Cierto es que el ser humano tiene una fecha de caducidad desde el momento en el que nace. Frente a esta realidad innegable, nos resistimos a aceptarla y buscamos a través del lenguaje huir de su denominación. Hace unos años leí las reflexiones acertadas en esta materia de la también colega Maribel Peñalver en “Le tabou de la mort”, dentro del Dictionnaire de la mort (2010) que ella misma me regaló. Cuatro años antes mi hermano mayor había decidido también poner punto final a su existencia con un breve aviso unas cuantas horas antes de su desaparición: “vull acabar ja, no puc més”. Tal vez no ponemos nombre al acto, huimos de afrontar con valentía lo que sucedió y utilizamos eufemismos para intentar explicar lo que no podemos entender. Dejamos pasar el tiempo para olvidar las ausencias e intentamos frenar la reflexión de los primeros momentos buscando los porqués. Aprendemos con el paso del tiempo que todo acto no tiene necesariamente una lógica y abordamos entonces los para qué. Para aprender en la vida, para entender que podemos ser débiles si no sabemos anticiparnos a los problemas y que todo principio tiene un final sin más.

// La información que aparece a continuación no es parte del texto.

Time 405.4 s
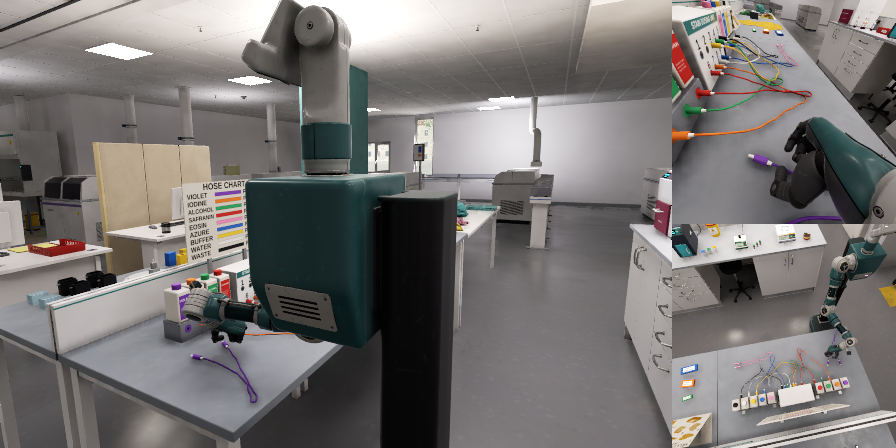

Bonnett encuentra en su misma poesía el anticipo o el presagio que conllevó el final de su hijo. Así, en un poema titulado “La noticia”, siendo niño todavía su querido Daniel, había escrito: “la ola con su paréntesis vacío para siempre / que viene a recordarnos que vivir era esto, / que hacia ese lugar desde siempre veníamos”. Como ella reconoce en el ensayo publicado en 2013: “Daniel es mi paréntesis vacío”. La poesía ofrece ese mecanismo ancestral de transmisión de sentimientos y tal vez, como en el hecho relatado, una cierta presunción o avance del futuro. Nunca he creído en el azar, sino en el destino; una afirmación de dudosa consideración para quienes creen que todo en la vida tiene una lógica que se puede contrastar empíricamente. Seguramente porque la muerte, aunque es una realidad probada desde los parámetros de la ciencia, aparece sin avisar y sin ningún tipo de programación. Recuerdo el impacto del final de Carmen, la hija de nuestra colega. La incredulidad de una madre en la puerta del hospital donde se confirmaba la imposibilidad de vuelta atrás de ese cuerpo que había puesto su peculiar punto final. Me llevó a la mente el desenlace de mi hermano, unos cuantos años antes, tras su localización tras más de quince días desaparecido. Hoy, de nuevo, se me hace presente. Ni Carmen Alemany ni yo somos creadores de poesía, la leemos y analizamos para nuestro alumnado. Tal vez si fuéramos poetas podríamos haber expresado a través de los versos nuestra experiencia. Cada muerte tiene un sentimiento diferente para los que se quedan, pero sí que tiene –contraviniendo el título del ensayo de Bonnett– un nombre concreto: la persona que nos deja.

Ellas dos han sido mi referente porque han reconocido lo que la mente humana tiene tendencia a realizar: huir de los traumas e intentar seguir adelante. En mi caso, claro está, lo asumí, lo entendí, pero tal vez me quedaba pendiente la reflexión en público de lo acontecido. En el poema “Ya no el dolor sino la certidumbre”, Bonnett escribe “ahora, / ya no el dolor sino la certidumbre / de la dolida forma en que dolías”; un mensaje de evidencia y de seguridad frente a los que nos podemos atormentar por aquello de “no haber hecho lo suficiente” o “qué actuación habría evitado lo que pasó”. Cada muerte, cada desaparición, tiene un nombre. Por eso, me quedo con la satisfacción de poder compartir mi experiencia para tejer la red donde cada uno de nosotros encontremos el anhelo de la seguridad de que no estamos solos en momentos difíciles. Tal vez hoy, con la valentía de Bonnett y Alemany, por fin lo he entendido.